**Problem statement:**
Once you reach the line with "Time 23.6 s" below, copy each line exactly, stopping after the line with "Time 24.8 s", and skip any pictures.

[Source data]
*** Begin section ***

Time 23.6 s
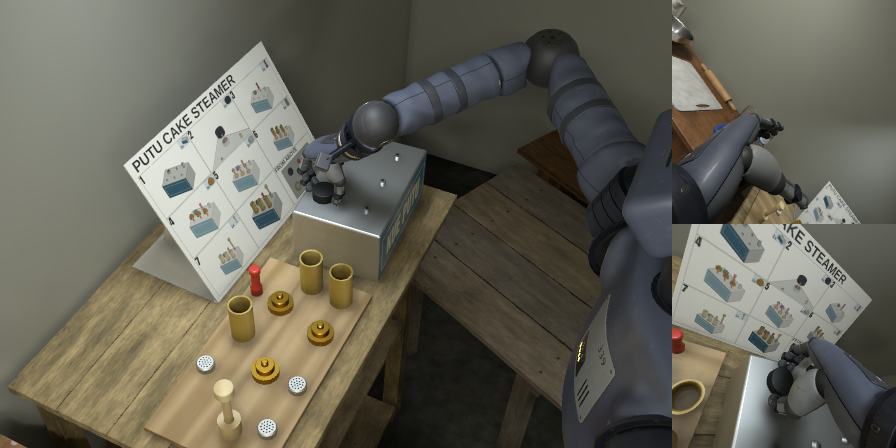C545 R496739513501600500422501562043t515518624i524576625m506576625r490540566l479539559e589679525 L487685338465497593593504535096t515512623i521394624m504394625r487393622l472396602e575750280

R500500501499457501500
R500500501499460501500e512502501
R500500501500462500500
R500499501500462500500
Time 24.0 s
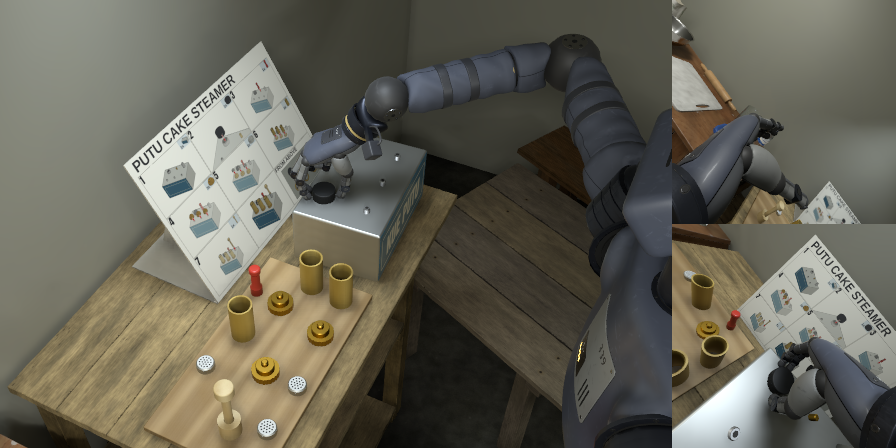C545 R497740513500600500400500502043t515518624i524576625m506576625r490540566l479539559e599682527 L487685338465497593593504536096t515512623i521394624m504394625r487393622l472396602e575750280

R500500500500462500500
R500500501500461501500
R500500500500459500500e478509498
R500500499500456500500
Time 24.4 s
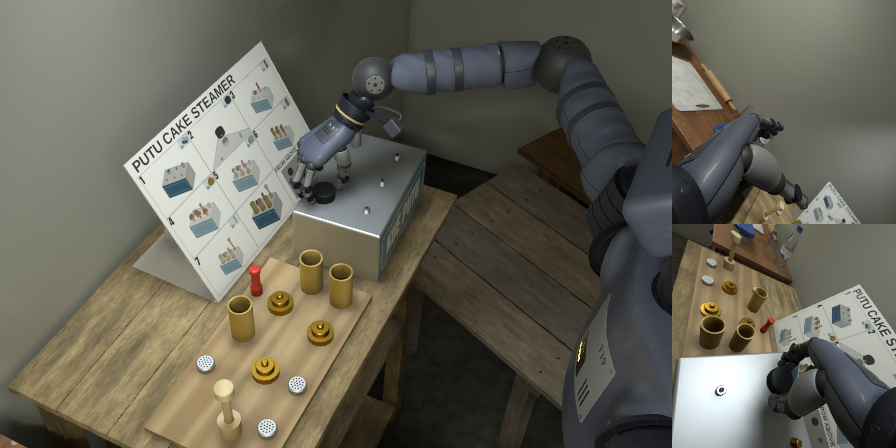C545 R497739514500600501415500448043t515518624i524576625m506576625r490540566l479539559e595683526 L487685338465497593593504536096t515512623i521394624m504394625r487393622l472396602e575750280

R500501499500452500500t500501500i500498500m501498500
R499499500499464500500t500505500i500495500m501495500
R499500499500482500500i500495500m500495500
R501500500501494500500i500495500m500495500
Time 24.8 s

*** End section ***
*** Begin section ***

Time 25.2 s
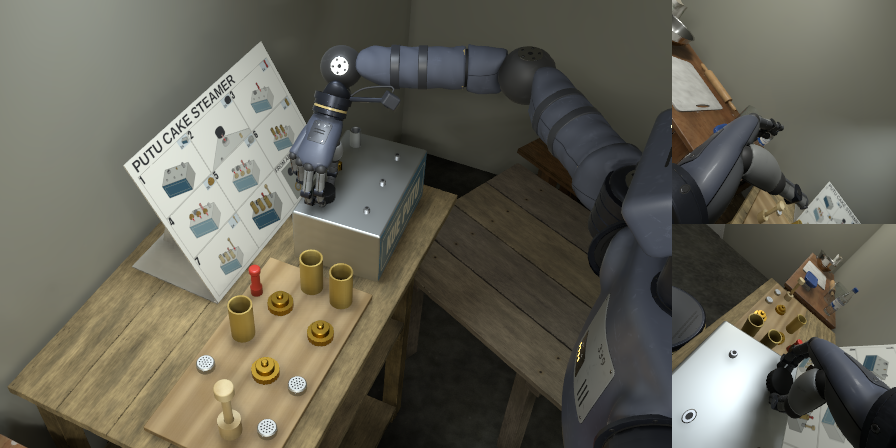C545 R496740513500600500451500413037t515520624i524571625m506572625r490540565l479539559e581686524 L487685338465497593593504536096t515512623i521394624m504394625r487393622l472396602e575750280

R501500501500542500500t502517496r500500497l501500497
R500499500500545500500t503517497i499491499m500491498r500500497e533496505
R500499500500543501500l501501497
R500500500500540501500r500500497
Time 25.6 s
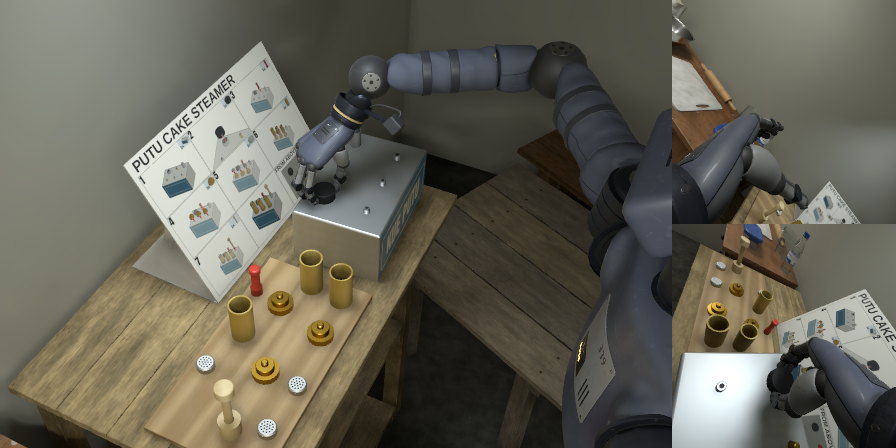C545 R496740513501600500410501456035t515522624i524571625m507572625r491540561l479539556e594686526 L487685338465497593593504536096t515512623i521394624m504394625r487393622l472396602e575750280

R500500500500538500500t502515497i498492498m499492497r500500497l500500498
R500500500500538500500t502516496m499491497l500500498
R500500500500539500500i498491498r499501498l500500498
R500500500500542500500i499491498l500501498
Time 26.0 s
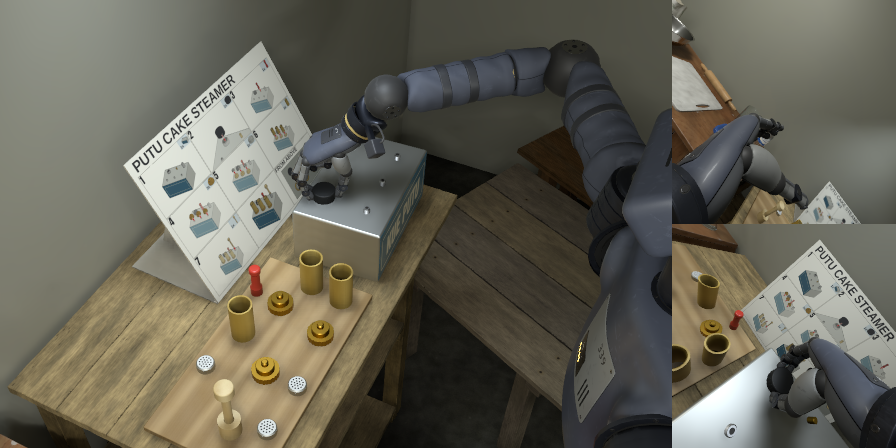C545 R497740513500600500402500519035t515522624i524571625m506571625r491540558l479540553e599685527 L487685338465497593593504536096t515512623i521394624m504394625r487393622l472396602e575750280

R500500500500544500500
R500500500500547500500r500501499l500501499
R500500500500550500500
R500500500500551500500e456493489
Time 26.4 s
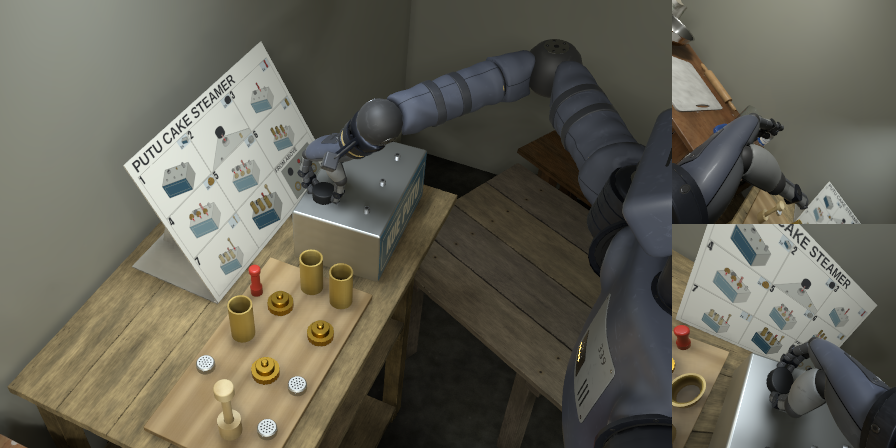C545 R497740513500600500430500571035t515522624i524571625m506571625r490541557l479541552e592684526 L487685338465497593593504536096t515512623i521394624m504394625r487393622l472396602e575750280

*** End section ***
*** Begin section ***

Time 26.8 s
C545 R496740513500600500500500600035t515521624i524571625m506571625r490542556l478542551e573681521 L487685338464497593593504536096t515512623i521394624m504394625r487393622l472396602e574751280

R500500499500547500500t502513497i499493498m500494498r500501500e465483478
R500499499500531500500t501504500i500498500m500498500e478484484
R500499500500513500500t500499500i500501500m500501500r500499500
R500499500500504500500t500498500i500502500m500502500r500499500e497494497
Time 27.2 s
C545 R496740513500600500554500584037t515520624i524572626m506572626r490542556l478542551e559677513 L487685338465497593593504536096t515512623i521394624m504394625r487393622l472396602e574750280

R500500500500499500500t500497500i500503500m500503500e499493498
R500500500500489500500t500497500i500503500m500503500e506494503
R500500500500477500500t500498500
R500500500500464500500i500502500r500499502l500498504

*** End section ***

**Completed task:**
Time 23.6 s
C545 R496739513501600500422501562043t515518624i524576625m506576625r490540566l479539559e589679525 L487685338465497593593504535096t515512623i521394624m504394625r487393622l472396602e575750280

R500500501499457501500
R500500501499460501500e512502501
R500500501500462500500
R500499501500462500500
Time 24.0 s
C545 R497740513500600500400500502043t515518624i524576625m506576625r490540566l479539559e599682527 L487685338465497593593504536096t515512623i521394624m504394625r487393622l472396602e575750280

R500500500500462500500
R500500501500461501500
R500500500500459500500e478509498
R500500499500456500500
Time 24.4 s
C545 R497739514500600501415500448043t515518624i524576625m506576625r490540566l479539559e595683526 L487685338465497593593504536096t515512623i521394624m504394625r487393622l472396602e575750280

R500501499500452500500t500501500i500498500m501498500
R499499500499464500500t500505500i500495500m501495500
R499500499500482500500i500495500m500495500
R501500500501494500500i500495500m500495500
Time 24.8 s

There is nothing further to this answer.